Entretien avec Laurent Depoorter, président de la CPME Nord
«Le BTP subit trop de contraintes administratives»
Baisse du volume du coût du crédit, augmentation des coûts de construction, rareté du foncier... Le secteur du BTP continue de souffrir et les chefs d'entreprise anticipent des baisses d'activité pour 2024. Laurent Depoorter, président de la CPME Nord, tire la sonnette d'alarme sur un secteur qui croule sous les contraintes administratives.
Difficile d'entrevoir une embellie en
2024 alors que les mises en chantier devraient encore continuer de
chuter cette année : si le secteur du bâtiment a été dynamique en
2023 (+8,1% de son chiffre d'affaires), les
entreprises de travaux publics ont enregistré une plus faible
progression des volumes de vente (1%) et la production dans le gros
œuvre affiche une baisse proche des 2%.
Après
de belles performances en 2023 puisque les entreprises ont pu vivre sur
leurs carnets de commande, le secteur peine à faire passer les
hausses de coûts et à maintenir sa rentabilité.
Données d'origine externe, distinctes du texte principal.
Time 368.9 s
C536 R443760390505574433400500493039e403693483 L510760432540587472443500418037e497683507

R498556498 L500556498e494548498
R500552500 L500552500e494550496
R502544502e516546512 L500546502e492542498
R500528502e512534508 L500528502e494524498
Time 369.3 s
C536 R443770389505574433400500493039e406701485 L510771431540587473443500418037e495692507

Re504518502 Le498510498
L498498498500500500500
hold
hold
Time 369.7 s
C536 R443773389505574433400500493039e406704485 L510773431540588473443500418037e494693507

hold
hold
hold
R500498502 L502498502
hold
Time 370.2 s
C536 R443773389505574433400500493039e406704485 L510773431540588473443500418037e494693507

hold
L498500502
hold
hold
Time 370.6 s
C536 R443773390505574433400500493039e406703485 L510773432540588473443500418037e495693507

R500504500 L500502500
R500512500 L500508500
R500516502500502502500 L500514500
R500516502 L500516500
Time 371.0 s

Les
indicateurs ne sont pas au beau fixe : depuis le second semestre
2023, les entreprises font face à la crise du logement neuf, même
si les effets ne s'en font pas encore totalement ressentir. On
observe également un recul de 4 points des investissements pour les
artisans du BTP.
Accélération
de la crise
Des chiffres qui inquiètent forcément
Laurent Depoorter, président de la CPME (Confédération des Petites
et Moyennes Entreprises) Nord : «La
crise s'est accélérée depuis quelques mois avec une baisse de la
demande immobilière. Il y a de moins en moins de projets en
construction : les entreprises ont des difficultés à investir et
les particuliers attendent que les taux baissent. De son côté, la
promotion immobilière subit des contraintes administratives majeures
qui ne lui permettent pas d'avancer».
Et de citer notamment les nombreux recours auxquels peuvent être
confrontés les acteurs du BTP et qui peuvent tout simplement mener à
l'arrêt du chantier.
Un
combat contre «les
aberrations administratives»
que le président mène de front avec son partenaire de longue date,
la FFB Hauts-de-France : «Nous
travaillons depuis quelques années déjà avec les services de la
Préfecture pour fluidifier les échanges entre les entreprises et
l'administration. Nous avons une oreille très attentive ; il s'agit
de faire comprendre que des projets ne peuvent pas être refusés
sans dialogue avec les entrepreneurs».
Vigilance
mais de l'optimisme malgré tout
Car
si la production de logements supplémentaires est aujourd'hui une
nécessité absolue, les entrepreneurs doivent construire en faisant
face aux difficultés qui s'accumulent. «Nous
avons remonté l'information au Gouvernement, reste maintenant à agir rapidement. Certes, il y a des aides pour répondre à
la crise du logement mais la crise de l'offre doit être gérée par
les entreprises»
prône Laurent Depoorter qui craint d'être touché par une crise du
logement «de
plein fouet».
Pour autant, les chefs d'entreprises conservent la résilience qui leur est propre et le président de la CPME Nord ne constate pas – pour l'instant – de recrudescence des dépôts de bilan. Il mise aussi beaucoup sur l'installation des gigafactories sur le Dunkerquois pour booster le secteur : «C'est une extraordinaire opportunité. Tous ces projets vont permettre de relancer le BTP car il faudra loger ces milliers de collaborateurs. On peut vraiment compter sur un secteur très dynamique dans les Hauts-de-France, avec des fédérations et des acteurs qui jouent le jeu. Mais je reste tout de même vigilant car je pense aux entrepreneurs qui ont créé en 2020 et qui, depuis, n'ont connu que des crises. Il n'y a pas eu un moment de répit depuis.»